What the fuck does that mean? I thought anxiously to myself.
Little did I know it was a smirk I would eventually grow to be quite fond of and fucking despise at the same goddamn time.
It was the EXACT same reaction I had to my accusation of Drug Lordship three years later. (See how I tied that in there and introduced a future character at the same time? Eh? Eh?) A general mix of anticipation, awkwardness, and anxiety filled my general being as I walked to the lab. Except this time, the outcome wouldn’t be going to a dance and hearing “Living on a Prayer” five thousand times. I could wind up in jail.

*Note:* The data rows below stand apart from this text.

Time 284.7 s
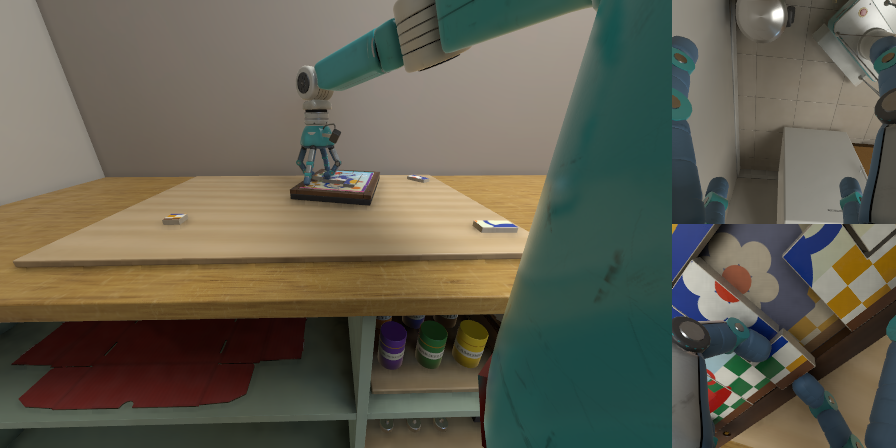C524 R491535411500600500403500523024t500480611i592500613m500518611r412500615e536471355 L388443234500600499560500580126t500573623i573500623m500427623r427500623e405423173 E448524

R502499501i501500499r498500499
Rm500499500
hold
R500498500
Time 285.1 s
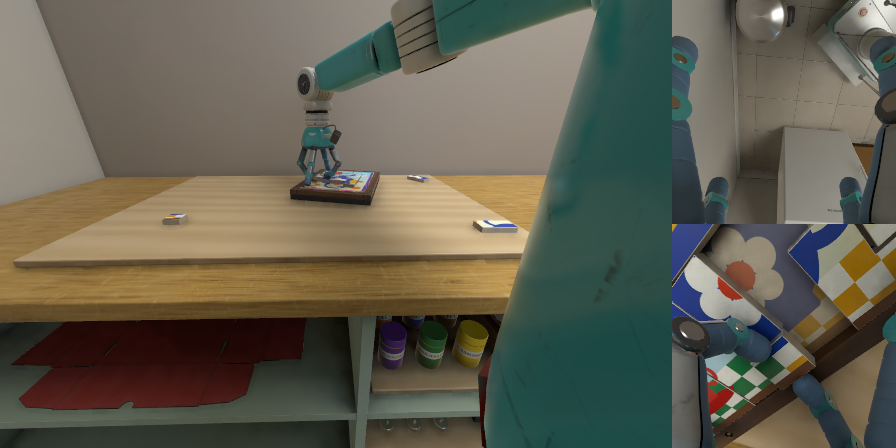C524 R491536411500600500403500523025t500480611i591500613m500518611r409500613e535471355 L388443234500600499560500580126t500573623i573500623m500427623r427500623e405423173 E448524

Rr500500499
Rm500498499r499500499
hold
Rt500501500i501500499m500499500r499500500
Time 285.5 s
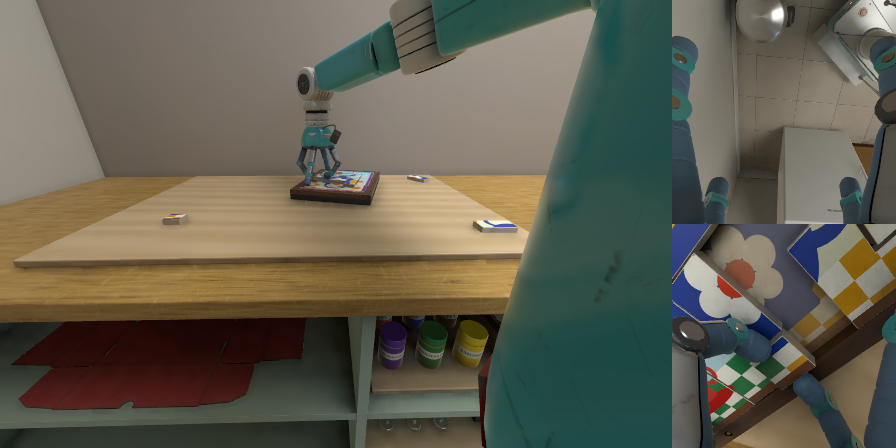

I couldn’t help but imagine what my mother would say about my lordship. And magically, as if she knew my entire schedule or something, my phone rang. It was my mother’s work phone. I picked up and decided this would be the perfect opportunity to fuck with the woman who birthed me.
Until I picked up the phone.
And she was sobbing.
This wasn’t high school.
“Marissa, please.” She choked back a sob. “If you’re covering for someone, please tell me. I don’t want you to get killed. I didn’t even know you were involved with this stuff.”
“Mom!” I yelled into the phone in the middle of the hallway. “I’m having a hard time tolerating diet coke. How in god’s name do you think I would get into drug dealing?”
She sniffled. “So you’re not dealing drugs?”
“Mom, please stop crying. I don’t know any of the people who they were talking about.”
“Oh thank god. Your father already called the county police department to try and clear your name.”
Blah blah blah.
Cut to like four hours later.
I’m sitting in my room, panicking slightly (actually alot. And crying…alot.) and listening to Christine try and assure me how fucking stupid our home county’s police department was.
“SOMEONES OUT TO GET ME CHRISTINE.” I yelled, choking on my own
snot.
It was through my screams that I heard the dulcet tones of the Bad Touch by the Bloodhound Gang. I picked up the phone before the second “sex, baby”.
“Hello?” I answered frantically.
“Hi Marissa. This is Detective Roberts. We spoke earlier.”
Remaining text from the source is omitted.